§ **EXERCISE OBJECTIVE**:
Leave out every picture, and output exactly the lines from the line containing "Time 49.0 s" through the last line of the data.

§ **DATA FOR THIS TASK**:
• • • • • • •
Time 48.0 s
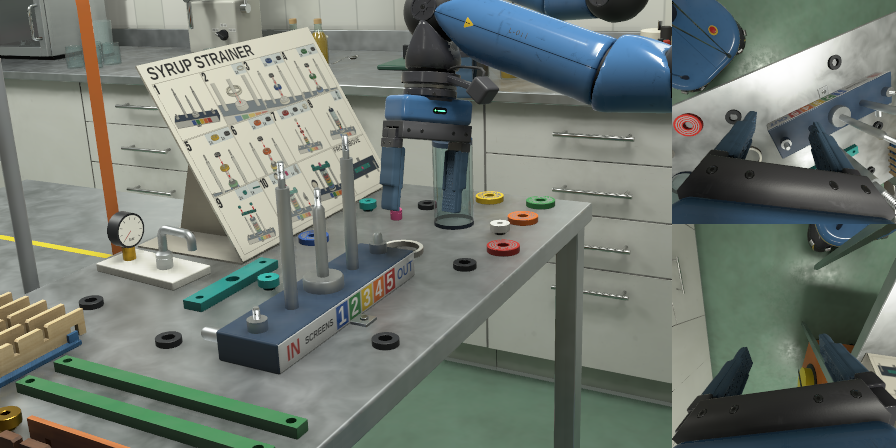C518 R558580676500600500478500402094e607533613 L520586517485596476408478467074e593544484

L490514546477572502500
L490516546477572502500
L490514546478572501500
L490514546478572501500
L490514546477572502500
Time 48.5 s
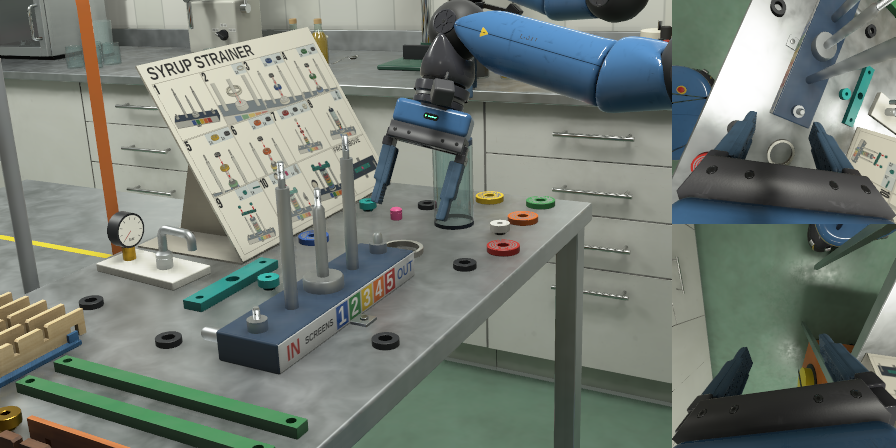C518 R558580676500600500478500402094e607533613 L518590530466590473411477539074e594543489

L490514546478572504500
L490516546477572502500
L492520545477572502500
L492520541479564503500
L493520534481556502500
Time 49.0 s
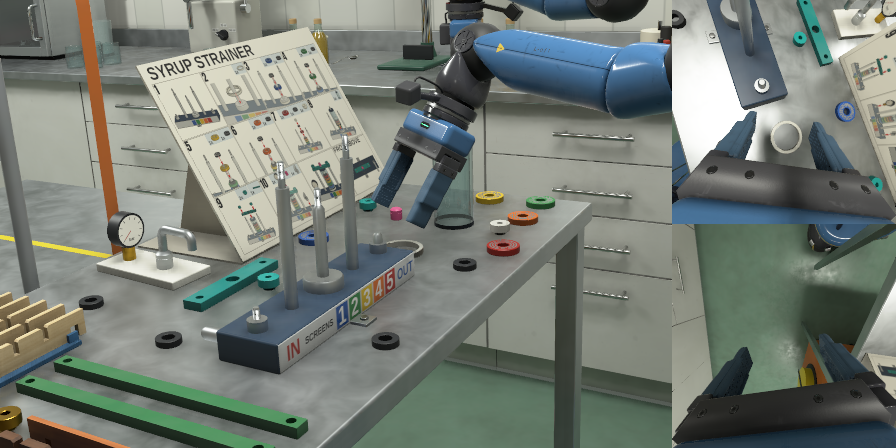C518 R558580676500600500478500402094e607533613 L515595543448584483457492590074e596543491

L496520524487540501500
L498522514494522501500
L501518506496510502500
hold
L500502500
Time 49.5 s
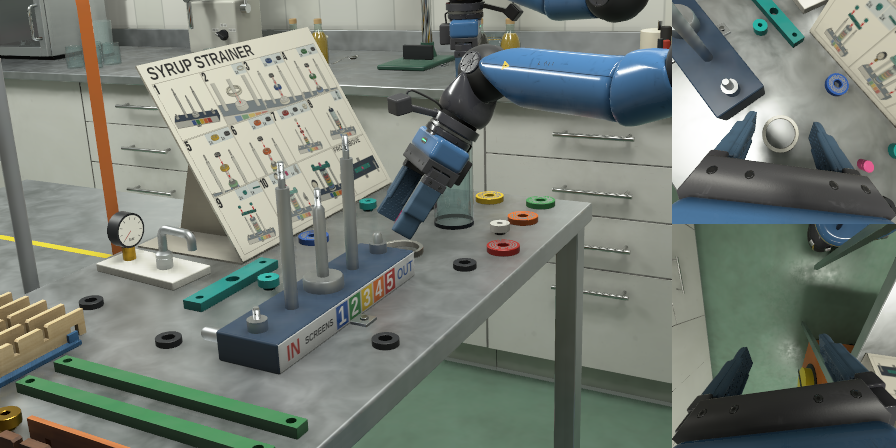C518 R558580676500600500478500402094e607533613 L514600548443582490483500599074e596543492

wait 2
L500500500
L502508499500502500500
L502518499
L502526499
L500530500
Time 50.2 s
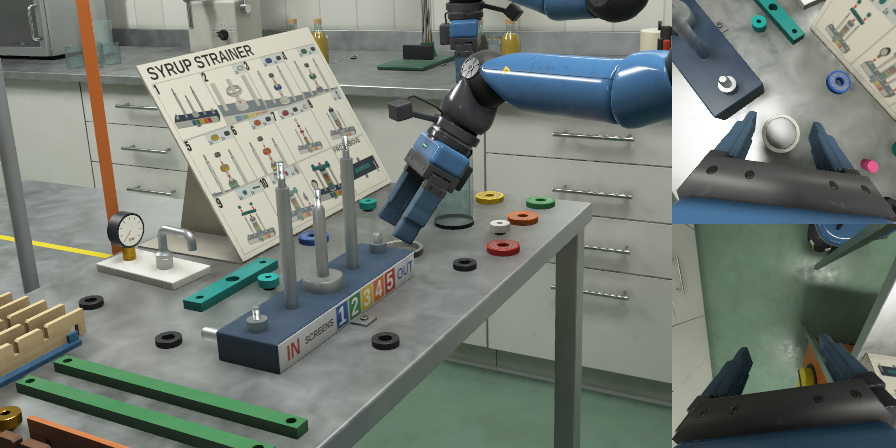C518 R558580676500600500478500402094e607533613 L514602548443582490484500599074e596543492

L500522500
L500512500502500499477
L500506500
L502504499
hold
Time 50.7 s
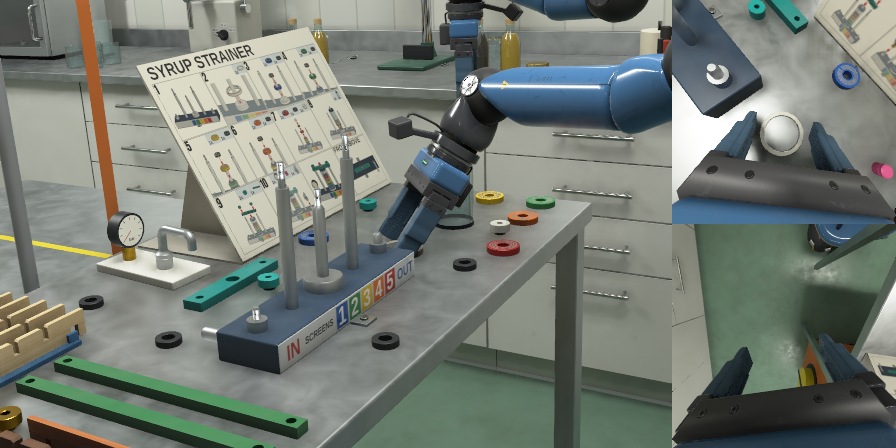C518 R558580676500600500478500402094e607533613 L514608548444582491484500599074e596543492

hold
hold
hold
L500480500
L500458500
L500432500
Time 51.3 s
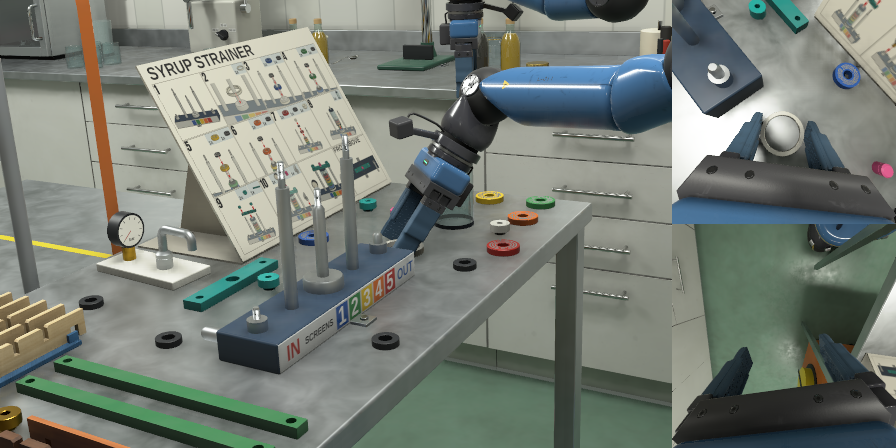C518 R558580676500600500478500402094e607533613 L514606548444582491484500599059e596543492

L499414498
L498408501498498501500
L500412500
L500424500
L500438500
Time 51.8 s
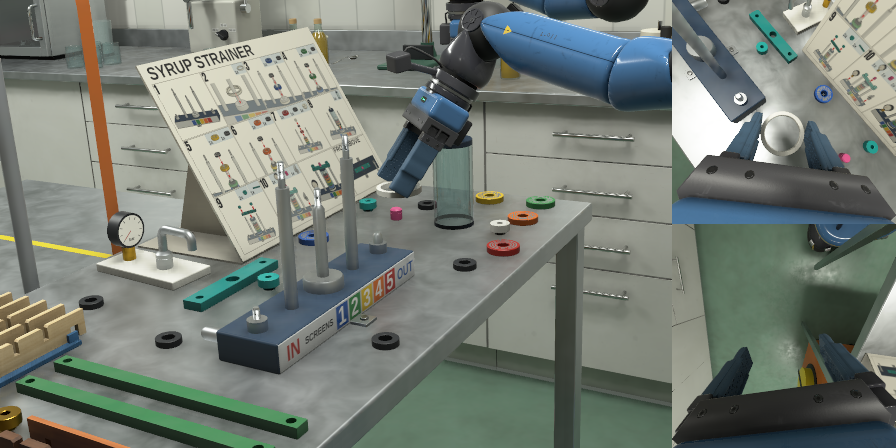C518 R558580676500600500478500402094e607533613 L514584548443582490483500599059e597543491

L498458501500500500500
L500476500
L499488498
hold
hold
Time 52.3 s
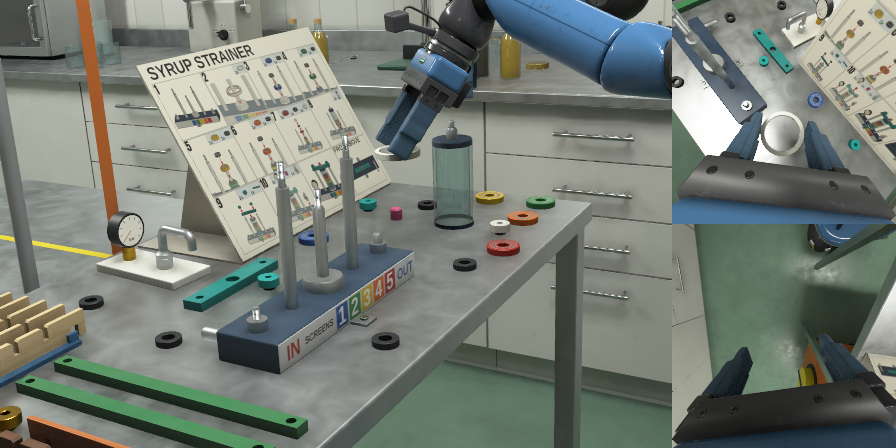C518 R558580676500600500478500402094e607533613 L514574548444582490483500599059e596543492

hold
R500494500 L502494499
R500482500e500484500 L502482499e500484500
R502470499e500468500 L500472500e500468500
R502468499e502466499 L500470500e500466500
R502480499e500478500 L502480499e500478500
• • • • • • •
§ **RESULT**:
Time 49.0 s
C518 R558580676500600500478500402094e607533613 L515595543448584483457492590074e596543491

L496520524487540501500
L498522514494522501500
L501518506496510502500
hold
L500502500
Time 49.5 s
C518 R558580676500600500478500402094e607533613 L514600548443582490483500599074e596543492

wait 2
L500500500
L502508499500502500500
L502518499
L502526499
L500530500
Time 50.2 s
C518 R558580676500600500478500402094e607533613 L514602548443582490484500599074e596543492

L500522500
L500512500502500499477
L500506500
L502504499
hold
Time 50.7 s
C518 R558580676500600500478500402094e607533613 L514608548444582491484500599074e596543492

hold
hold
hold
L500480500
L500458500
L500432500
Time 51.3 s
C518 R558580676500600500478500402094e607533613 L514606548444582491484500599059e596543492

L499414498
L498408501498498501500
L500412500
L500424500
L500438500
Time 51.8 s
C518 R558580676500600500478500402094e607533613 L514584548443582490483500599059e597543491

L498458501500500500500
L500476500
L499488498
hold
hold
Time 52.3 s
C518 R558580676500600500478500402094e607533613 L514574548444582490483500599059e596543492

hold
R500494500 L502494499
R500482500e500484500 L502482499e500484500
R502470499e500468500 L500472500e500468500
R502468499e502466499 L500470500e500466500
R502480499e500478500 L502480499e500478500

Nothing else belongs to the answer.